Having each school district in the state inventing enterprise-grade IT systems on their own doesn’t seem like a great plan, but I’m not sure how we go about fixing that so districts can focus on education spend instead of IT spend.
It does seem like security – and transparency – are not top priorities for MSD. At the same time, I’d be skeptical of anything that came from Fox “News,” regardless of topic.
I’m a former MPS teacher, former student, parent of two MPS grads and the parent of one student. I have deep ties to this district and a deep love for all of its students and staff. I say this to clarify my point of view, as I don’t want my words to be misinterpreted as being somehow hostile to the people who put their hearts and souls into caring for the wonderful kids in Minneapolis. I have nothing but love for this community. But. My god. The poor communication, obfuscation and absolute lack of details, instructions, possibilities and accountability has been ABYSMALLY BAD. I’m honestly shocked at the anemic attempts at communications – each sentence gummed up with passive construction, nonspecific jargon and vague worries. WHO IS WRITING THESE THINGS AND WHY ARE THEY SO TERRIBLE AT THEIR JOBS? And, even worse, why are they refusing to be forthcoming with the families and staff members? With each day that passes, my confidence in the people in the Davis Center drops even further. They have offered no hotlines to offer more information (just try getting anyone in that building to answer their phone!), no meetings where parents can ask questions, no forums, and have brought in no experts to explain things to the public. There’s not even a FAQ page to get ahead of commonly asked questions in an obvious, accessible place. These are basic things!

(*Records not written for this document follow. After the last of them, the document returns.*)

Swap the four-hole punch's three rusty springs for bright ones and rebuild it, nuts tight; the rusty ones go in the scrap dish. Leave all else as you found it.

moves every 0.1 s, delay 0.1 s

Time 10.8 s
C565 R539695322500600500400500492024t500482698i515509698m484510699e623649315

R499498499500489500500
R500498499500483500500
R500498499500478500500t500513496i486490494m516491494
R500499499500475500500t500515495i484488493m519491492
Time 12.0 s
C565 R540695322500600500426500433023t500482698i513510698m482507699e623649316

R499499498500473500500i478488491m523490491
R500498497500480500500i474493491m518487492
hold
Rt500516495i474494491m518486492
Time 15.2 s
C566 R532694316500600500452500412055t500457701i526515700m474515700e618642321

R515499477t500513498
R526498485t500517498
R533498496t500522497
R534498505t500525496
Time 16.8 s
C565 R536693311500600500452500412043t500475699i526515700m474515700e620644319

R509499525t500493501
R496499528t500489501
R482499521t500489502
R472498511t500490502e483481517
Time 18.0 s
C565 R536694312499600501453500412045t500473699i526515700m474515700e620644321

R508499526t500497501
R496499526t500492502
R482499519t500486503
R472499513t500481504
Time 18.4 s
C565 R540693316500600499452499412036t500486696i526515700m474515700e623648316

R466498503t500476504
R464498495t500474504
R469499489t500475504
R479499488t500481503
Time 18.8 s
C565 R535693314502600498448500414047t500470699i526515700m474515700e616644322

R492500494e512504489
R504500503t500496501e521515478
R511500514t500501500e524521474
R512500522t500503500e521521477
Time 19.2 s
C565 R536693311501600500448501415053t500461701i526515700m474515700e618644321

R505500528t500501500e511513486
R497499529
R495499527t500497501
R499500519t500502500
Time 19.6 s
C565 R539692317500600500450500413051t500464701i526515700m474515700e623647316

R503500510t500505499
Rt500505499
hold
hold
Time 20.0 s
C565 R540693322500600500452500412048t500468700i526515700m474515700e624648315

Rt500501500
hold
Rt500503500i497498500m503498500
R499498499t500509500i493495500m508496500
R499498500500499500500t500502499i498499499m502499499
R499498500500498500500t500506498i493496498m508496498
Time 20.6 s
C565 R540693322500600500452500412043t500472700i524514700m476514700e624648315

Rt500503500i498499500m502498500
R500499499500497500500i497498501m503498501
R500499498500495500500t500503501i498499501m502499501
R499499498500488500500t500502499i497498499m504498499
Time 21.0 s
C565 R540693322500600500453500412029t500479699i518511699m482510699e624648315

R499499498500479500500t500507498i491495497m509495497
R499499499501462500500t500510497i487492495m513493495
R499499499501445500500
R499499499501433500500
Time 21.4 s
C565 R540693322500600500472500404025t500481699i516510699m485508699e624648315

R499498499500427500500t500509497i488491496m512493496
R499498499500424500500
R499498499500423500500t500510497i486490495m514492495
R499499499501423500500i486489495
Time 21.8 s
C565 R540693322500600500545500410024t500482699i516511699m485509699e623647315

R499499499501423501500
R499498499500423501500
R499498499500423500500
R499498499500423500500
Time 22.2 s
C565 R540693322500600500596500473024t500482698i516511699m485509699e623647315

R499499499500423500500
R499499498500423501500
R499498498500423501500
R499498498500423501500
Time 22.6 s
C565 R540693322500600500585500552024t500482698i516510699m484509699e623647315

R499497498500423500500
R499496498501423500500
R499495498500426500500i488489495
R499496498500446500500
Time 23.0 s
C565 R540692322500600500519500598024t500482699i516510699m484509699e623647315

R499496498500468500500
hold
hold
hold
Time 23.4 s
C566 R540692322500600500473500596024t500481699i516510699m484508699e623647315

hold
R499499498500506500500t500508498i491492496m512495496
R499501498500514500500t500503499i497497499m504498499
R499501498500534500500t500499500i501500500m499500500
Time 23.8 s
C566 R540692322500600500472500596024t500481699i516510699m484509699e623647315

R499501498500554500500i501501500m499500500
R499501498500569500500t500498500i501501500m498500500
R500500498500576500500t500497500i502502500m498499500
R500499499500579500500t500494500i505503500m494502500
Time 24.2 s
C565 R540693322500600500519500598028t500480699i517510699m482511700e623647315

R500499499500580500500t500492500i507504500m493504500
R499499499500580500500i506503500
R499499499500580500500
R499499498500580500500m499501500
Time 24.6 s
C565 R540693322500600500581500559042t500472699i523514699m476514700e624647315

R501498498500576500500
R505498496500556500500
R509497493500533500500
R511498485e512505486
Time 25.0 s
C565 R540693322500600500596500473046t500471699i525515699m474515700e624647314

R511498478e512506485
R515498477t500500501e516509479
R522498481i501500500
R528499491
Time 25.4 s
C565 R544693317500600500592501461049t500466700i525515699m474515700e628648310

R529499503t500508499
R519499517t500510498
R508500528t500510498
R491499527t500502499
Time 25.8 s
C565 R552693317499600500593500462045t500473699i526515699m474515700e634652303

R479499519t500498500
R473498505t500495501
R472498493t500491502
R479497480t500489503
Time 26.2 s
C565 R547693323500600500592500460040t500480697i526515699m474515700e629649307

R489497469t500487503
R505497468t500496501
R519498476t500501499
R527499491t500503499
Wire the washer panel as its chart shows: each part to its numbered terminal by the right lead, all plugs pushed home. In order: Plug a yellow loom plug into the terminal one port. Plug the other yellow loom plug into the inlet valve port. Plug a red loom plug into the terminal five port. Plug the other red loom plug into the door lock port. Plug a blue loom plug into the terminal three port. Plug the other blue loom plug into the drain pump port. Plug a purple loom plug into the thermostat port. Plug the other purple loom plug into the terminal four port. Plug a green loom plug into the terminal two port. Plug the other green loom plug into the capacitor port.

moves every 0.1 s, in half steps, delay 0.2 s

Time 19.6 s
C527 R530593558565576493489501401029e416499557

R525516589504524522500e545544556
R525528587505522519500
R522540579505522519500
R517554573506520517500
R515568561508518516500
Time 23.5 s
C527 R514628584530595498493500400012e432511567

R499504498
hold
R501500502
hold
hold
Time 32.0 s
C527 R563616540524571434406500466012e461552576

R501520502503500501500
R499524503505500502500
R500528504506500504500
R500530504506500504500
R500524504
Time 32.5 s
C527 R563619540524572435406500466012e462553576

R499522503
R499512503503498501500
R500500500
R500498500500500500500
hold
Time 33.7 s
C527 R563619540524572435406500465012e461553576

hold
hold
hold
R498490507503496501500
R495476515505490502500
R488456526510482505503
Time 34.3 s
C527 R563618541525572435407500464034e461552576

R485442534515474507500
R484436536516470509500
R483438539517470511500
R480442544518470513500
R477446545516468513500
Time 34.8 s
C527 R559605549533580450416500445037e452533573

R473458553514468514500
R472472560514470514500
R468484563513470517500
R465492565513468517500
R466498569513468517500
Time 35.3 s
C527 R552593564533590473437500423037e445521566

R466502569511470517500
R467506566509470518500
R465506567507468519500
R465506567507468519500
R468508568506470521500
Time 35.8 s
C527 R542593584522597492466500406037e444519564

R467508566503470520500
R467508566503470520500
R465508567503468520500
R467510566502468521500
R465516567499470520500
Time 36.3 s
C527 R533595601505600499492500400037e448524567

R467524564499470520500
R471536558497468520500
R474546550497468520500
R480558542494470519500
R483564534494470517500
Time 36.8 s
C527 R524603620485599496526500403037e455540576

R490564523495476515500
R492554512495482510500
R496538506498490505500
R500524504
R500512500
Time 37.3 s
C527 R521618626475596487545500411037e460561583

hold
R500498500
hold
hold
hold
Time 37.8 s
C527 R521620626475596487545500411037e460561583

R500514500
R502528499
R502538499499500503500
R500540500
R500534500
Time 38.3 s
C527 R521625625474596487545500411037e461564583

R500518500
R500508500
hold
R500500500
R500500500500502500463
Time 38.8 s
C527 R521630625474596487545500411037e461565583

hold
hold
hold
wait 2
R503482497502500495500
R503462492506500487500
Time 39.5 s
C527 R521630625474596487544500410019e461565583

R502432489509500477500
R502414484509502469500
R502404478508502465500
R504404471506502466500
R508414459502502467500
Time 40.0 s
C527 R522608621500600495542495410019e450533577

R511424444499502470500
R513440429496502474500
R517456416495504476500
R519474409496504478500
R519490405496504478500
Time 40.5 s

Look, it’s important to remember that no one wants to be hacked and the people at fault here are the hackers themselves, and not the cash-strapped district. The reason why so many districts got hacked last year (42! That’s so many! And it’s going to be more this year!) is because criminals are lazy. They go after easy targets who are less likely to have the best guardrails in place – so schools, small colleges, small businesses, the elderly and likely churches too. These are entities who can’t afford the latest in cyber security. But it’s important to not let shame and embarrassment get in the way of good communication and rallying the support of the community to help to problem-solve. There are parents in this community who are cyber security experts who can and would be willing to share their expertise with the district, but that can’t happen if the district won’t even admit the scope of the problem, or the details that led to this disaster. The people who committed this crime are not only bad people, but cowardly to boot. They have gone after an organization that cares for vulnerable children, and are therefore putting those children at risk. We need everyone – everyone in our whole community – working together to keep those kids safe, and to prevent anything like this from happening again. It’s time to come clean, MPS. Full transparency. A fully detailed accounting. Even the things that you wish we didn’t know. Because when it’s clear that things are worse than you’re letting on, it makes us wonder what ELSE you’re not telling us. That’s no way to lead.